Rabu, 02 Juli 2014

Tizen IVI 3.0 diumumkan di Tokyo: 64bit kernel, HTML5 cross-platform, enterprise-ready, UHD 4K dan Wayland


Automotive Grade Linux (AGL), sebuah proyek kolaborasi open source untuk mengembangkan software stack common berbasis Linux untuk connected car, telah mengumumkan platform referensi Tizen IVI 3.0 saat berlangsungnya acara Automotive Linux Summit 2014 yang diselenggarakan di Tokyo, Jepang, antara tanggal 1-2 Juli 2014.

Sebagai salah satu pembicara kunci, Mark Skarpness, Director of System Engineering di Intel Open Source Technology Center menggambarkan status dan pengembangan dari proyek Tizen IVI. Menurut Mark Skarpness, "upstream first" sangat penting dalam proyek-proyek open source, seperti Tizen IVI dan AGL.

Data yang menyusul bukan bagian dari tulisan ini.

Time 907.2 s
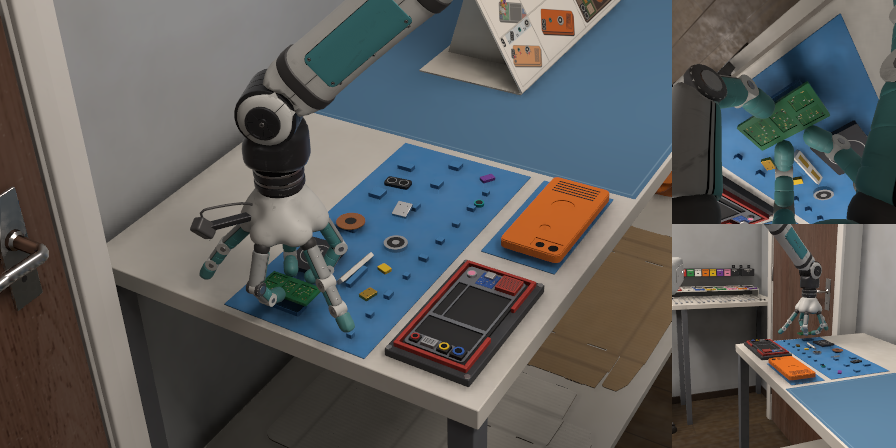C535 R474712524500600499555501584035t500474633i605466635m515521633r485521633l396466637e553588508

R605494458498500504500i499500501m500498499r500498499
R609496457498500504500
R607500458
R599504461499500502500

Versi terbaru untuk bulan Juli 2014 adalah Tizen IVI 3.0 yang telah menjadi platform referensi AGL dan juga GENIVI Alliance. Tizen IVI 3.0 mempermudah penggunaan aplikasi berbasis HTML5 mudah. Engine Runtime menggunakan Crosswalk, rendering engine open source berbasis Blink yang dikembangkan oleh Intel. Penggunaan kernel 64-bit berarti tidak ada lagi batasan memori seperti 32-bit, dan juga mendukung konten generasi berikutnya konten, seperti konten UHD 4K. Display Manager menggunakan Wayland untuk penggunaan multi-display yang lebih fleksibel.


Sementara Tizen IVI 3.0 terus dipoles, ada perubahan dalam pengembangan proyek Tizen secara umum baru-baru ini. Di masa depan, platform Tizen Common 3.0 akan menjadi bagian umum dari pengembangan untuk profile Tizen Mobile dan Tizen IVI, serta profile lainnya yang muncul di masa depan.


Sementara Matt Jones, Senior Technical Specialist di Jaguar Land Rover dan Vice Presiden dari GENIVI Alliance, menjelaskan tingkat efektivitas di AGL. Mulai dari investasi sebesar $1 melalui AGL hingga bisa menghasilkan nilai puluhan dolar.



Matt Jones menjelaskan bahwa perusahaannya bersama Intel melalui AGL telah bekerja sama untuk mengembangkan Tizen IVI 3.0 sebagai platform referensi untuk sistem informasi di dalam kendaraan. Dalam pengembangan software ini, sejumlah perusahaan juga ikut berpartisipasi, seperti Denso, Toyota Motor Corp dan Nissan Motor Co, Ltd.